StreamJSON handles the specific ways LLMs produce malformed JSON:

Scenario Input Output
Truncated string {"name": "Joh { name: "Joh" }
Truncated number {"val": 123 { val: 123 }
Truncated keyword {"ok": tru { ok: true }
Unclosed containers {"a": [1, 2 { a: [1, 2] }
Trailing comma {"a": 1,} { a: 1 }
Missing comma {"a": 1 "b": 2} { a: 1, b: 2 }

API

new StreamJSON(options?)

  • emitPartial?: boolean — Update partial string values in the live object as characters arrive (default: false)

Instance methods

  • push(chunk: string) — Feed a chunk. O(chunk.length) per call.
  • end() — Signal stream complete. Flushes pending state, closes open containers.
  • get(): unknown — Return current parsed value. O(1).
  • reset() — Clear all state for reuse.
  • on(event, handler) / off(event, handler) — Subscribe to events.

Events

  • value(path, value, isComplete) — A value was parsed or updated
  • object_start(path) / object_end(path) — Object opened/closed
  • array_start(path) / array_end(path) — Array opened/closed
  • error(error, position) — Parse error encountered (recoverable)

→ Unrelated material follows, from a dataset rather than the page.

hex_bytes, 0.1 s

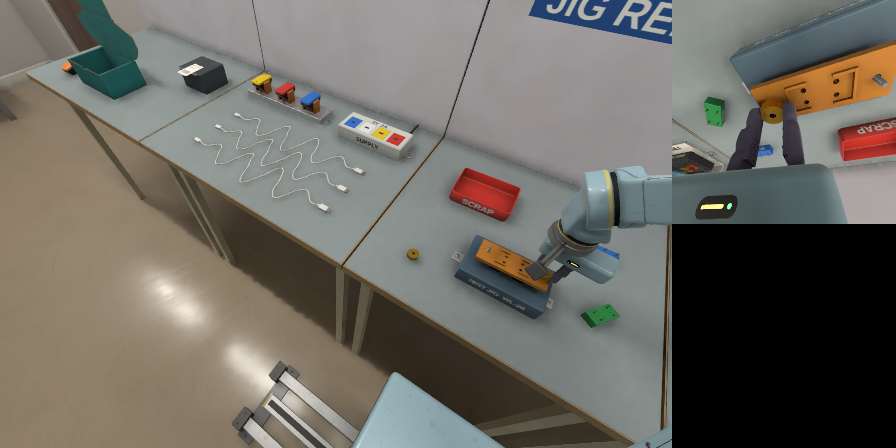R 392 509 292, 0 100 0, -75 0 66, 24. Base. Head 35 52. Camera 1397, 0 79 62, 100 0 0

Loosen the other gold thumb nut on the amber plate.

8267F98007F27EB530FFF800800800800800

StreamJSON.parse(json: string): unknown

Static convenience. Like JSON.parse but tolerant of truncated/malformed input.

Security

  • Prototype pollution immune: All parsed objects use Object.create(null) — no __proto__, constructor, or prototype chain attacks.
  • No regex in hot path: Zero ReDoS risk.
  • Invalid unicode/escape handling: Emits error events instead of silently producing corrupt values.

How it works

StreamJSON is a push-based state machine that processes each byte exactly once. Instead of building an AST, it mutates a live JavaScript object tree directly — the same approach that made Flowdown 2,146x faster than marked for streaming markdown.

Why competitors are slow: partial-json and similar libraries call parse(accumulatedString) on every chunk. At chunk N, they re-parse all N previous chunks. Total work: 1 + 2 + 3 + ... + N = O(N²).

Why StreamJSON is fast: Each push(chunk) processes only the new bytes and updates the object tree in place. Total work: O(N).